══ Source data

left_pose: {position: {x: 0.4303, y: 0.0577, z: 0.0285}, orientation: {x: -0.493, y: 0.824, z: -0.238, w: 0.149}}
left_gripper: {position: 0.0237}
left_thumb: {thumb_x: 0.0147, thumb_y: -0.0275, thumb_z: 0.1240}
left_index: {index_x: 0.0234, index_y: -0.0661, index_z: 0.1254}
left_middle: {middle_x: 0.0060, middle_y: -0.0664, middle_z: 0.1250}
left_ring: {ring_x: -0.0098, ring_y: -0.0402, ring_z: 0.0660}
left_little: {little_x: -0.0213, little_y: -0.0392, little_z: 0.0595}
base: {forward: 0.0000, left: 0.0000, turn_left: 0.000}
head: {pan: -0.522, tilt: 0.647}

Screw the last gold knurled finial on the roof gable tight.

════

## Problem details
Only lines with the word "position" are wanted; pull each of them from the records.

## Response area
left_pose: {position: {x: 0.4303, y: 0.0577, z: 0.0285}, orientation: {x: -0.493, y: 0.824, z: -0.238, w: 0.149}}
left_gripper: {position: 0.0237}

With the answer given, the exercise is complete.